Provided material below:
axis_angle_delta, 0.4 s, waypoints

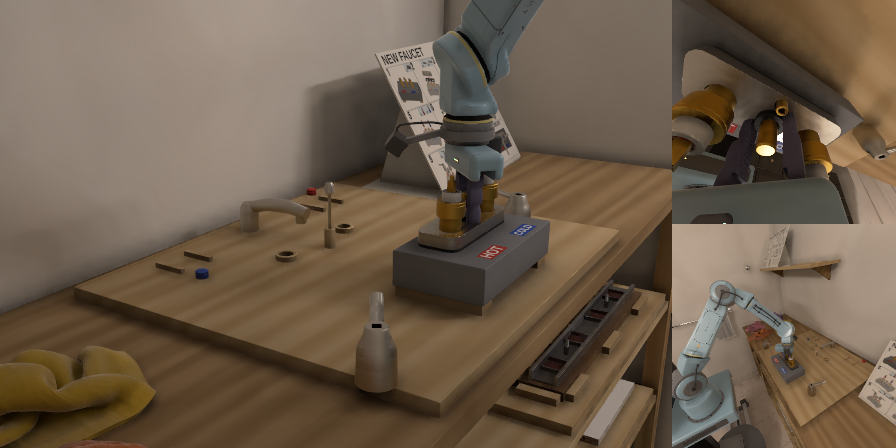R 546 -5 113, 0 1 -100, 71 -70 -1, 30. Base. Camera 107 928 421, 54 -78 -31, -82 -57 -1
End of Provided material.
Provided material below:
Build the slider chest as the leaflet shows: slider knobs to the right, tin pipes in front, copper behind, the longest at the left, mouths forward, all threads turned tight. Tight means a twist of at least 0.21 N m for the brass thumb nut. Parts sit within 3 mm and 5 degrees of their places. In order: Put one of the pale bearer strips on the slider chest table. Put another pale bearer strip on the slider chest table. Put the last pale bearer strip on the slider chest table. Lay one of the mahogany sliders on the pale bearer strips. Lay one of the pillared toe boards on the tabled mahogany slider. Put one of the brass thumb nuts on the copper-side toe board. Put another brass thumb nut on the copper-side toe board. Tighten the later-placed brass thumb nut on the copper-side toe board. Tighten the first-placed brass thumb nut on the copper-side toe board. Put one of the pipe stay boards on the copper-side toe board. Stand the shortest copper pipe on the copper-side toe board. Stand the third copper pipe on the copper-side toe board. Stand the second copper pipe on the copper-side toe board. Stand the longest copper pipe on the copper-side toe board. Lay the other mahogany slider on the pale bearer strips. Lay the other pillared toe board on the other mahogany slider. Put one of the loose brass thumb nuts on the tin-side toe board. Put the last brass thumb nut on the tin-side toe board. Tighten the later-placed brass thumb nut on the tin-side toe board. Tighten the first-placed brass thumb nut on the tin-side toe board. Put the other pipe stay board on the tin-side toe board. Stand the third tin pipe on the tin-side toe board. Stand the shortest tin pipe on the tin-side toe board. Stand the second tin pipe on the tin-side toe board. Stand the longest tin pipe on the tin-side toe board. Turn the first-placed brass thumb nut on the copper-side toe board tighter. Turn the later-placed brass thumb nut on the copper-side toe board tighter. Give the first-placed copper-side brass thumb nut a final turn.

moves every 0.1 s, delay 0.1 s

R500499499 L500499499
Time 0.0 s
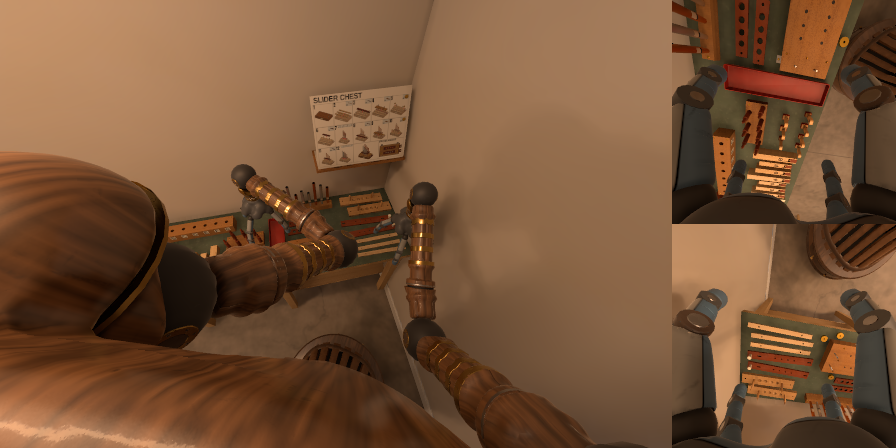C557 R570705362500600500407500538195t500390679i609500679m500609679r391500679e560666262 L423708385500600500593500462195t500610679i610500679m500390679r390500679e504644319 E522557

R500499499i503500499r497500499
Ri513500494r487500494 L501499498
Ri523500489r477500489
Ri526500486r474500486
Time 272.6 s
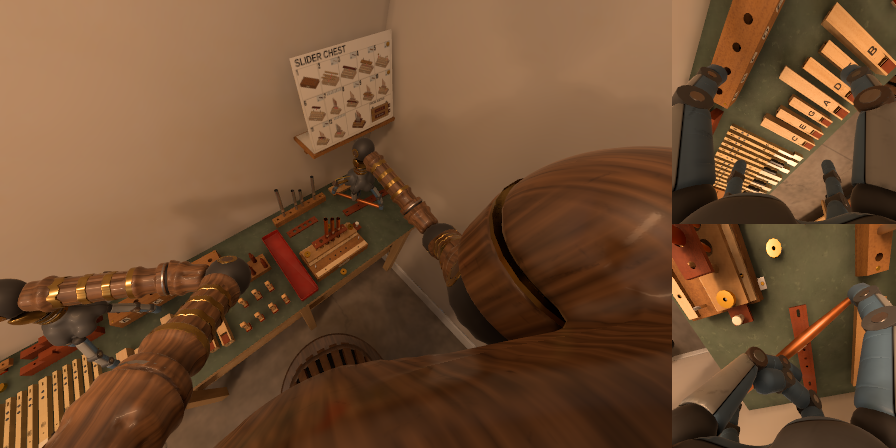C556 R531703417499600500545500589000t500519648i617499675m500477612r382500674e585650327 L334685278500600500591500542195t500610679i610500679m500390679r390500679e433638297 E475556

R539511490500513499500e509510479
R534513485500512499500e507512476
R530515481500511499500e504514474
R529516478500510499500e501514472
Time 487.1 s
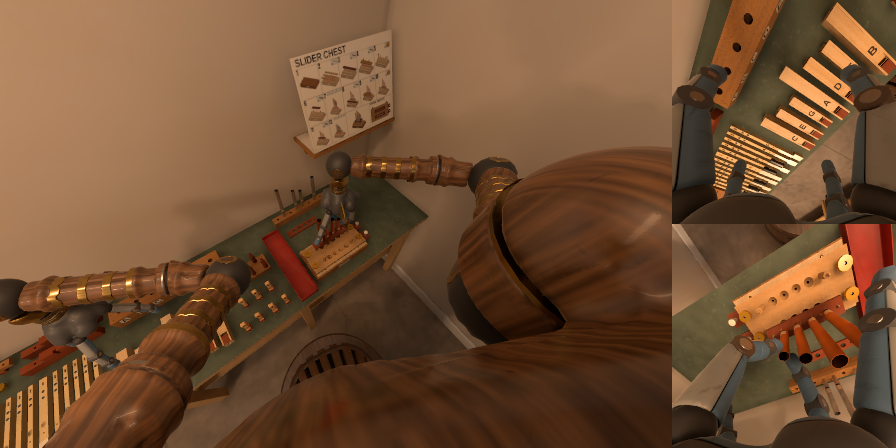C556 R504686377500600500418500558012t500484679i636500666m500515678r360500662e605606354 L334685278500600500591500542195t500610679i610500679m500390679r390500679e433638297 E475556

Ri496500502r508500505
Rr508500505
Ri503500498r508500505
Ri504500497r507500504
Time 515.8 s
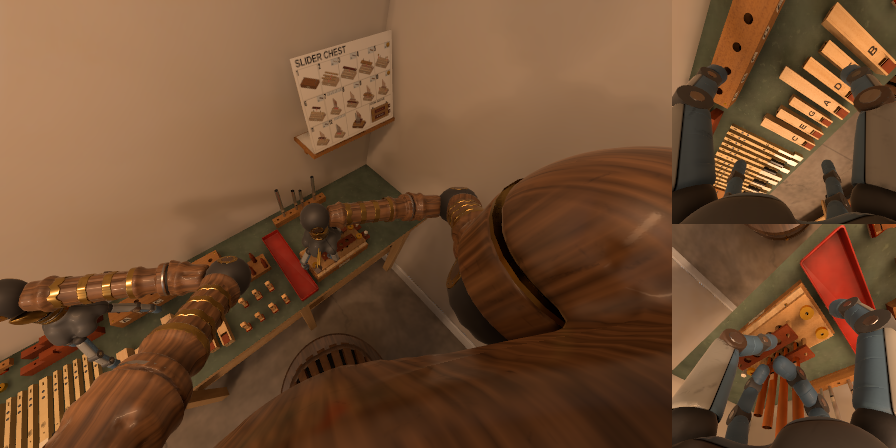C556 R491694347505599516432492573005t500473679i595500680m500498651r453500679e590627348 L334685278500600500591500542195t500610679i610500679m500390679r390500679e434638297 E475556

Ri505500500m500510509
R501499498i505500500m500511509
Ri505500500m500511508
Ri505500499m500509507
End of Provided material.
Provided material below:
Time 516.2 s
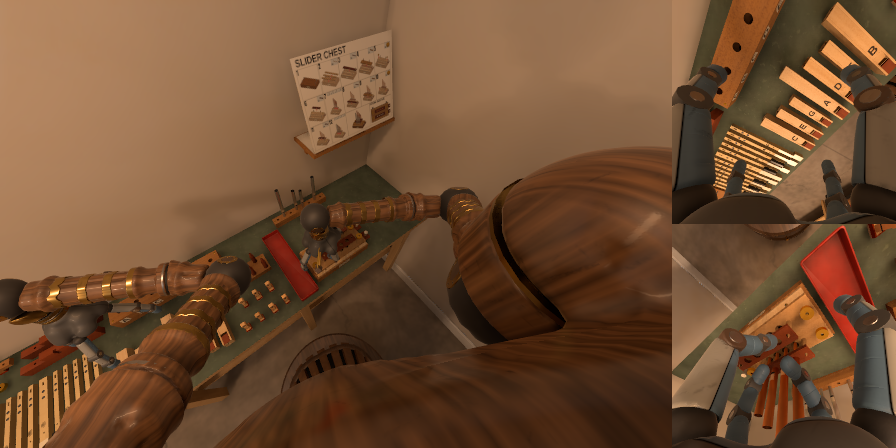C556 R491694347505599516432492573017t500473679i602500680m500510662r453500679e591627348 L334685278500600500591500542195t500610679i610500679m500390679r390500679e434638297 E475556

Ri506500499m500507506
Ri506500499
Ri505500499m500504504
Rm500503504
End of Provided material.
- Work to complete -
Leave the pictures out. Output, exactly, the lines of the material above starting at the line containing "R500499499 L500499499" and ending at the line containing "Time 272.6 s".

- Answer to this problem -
R500499499 L500499499
Time 0.0 s
C557 R570705362500600500407500538195t500390679i609500679m500609679r391500679e560666262 L423708385500600500593500462195t500610679i610500679m500390679r390500679e504644319 E522557

R500499499i503500499r497500499
Ri513500494r487500494 L501499498
Ri523500489r477500489
Ri526500486r474500486
Time 272.6 s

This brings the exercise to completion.